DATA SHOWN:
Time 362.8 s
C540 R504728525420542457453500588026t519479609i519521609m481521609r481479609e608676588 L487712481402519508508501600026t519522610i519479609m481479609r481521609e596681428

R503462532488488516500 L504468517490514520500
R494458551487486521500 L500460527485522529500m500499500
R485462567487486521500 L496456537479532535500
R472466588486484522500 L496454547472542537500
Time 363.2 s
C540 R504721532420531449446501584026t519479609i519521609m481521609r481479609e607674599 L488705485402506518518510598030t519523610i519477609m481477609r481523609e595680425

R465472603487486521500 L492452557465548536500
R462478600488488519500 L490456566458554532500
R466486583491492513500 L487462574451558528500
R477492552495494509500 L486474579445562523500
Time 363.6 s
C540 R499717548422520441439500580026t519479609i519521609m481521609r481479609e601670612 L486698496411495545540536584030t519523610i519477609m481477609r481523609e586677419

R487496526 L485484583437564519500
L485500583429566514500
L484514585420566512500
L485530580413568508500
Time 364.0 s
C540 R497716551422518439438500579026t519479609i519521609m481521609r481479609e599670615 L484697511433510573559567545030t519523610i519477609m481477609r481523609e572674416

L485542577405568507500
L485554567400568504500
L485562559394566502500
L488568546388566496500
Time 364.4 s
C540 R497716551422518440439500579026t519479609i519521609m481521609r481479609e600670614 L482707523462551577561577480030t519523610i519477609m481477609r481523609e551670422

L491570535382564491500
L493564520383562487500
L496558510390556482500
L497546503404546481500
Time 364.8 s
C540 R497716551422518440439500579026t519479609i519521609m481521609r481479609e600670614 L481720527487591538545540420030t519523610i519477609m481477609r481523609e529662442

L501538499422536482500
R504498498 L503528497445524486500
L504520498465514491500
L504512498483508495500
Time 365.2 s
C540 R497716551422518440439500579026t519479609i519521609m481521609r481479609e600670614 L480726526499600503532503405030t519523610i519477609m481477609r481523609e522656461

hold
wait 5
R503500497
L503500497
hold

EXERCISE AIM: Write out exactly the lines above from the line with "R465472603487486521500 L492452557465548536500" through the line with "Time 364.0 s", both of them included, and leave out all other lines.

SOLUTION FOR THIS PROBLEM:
R465472603487486521500 L492452557465548536500
R462478600488488519500 L490456566458554532500
R466486583491492513500 L487462574451558528500
R477492552495494509500 L486474579445562523500
Time 363.6 s
C540 R499717548422520441439500580026t519479609i519521609m481521609r481479609e601670612 L486698496411495545540536584030t519523610i519477609m481477609r481523609e586677419

R487496526 L485484583437564519500
L485500583429566514500
L484514585420566512500
L485530580413568508500
Time 364.0 s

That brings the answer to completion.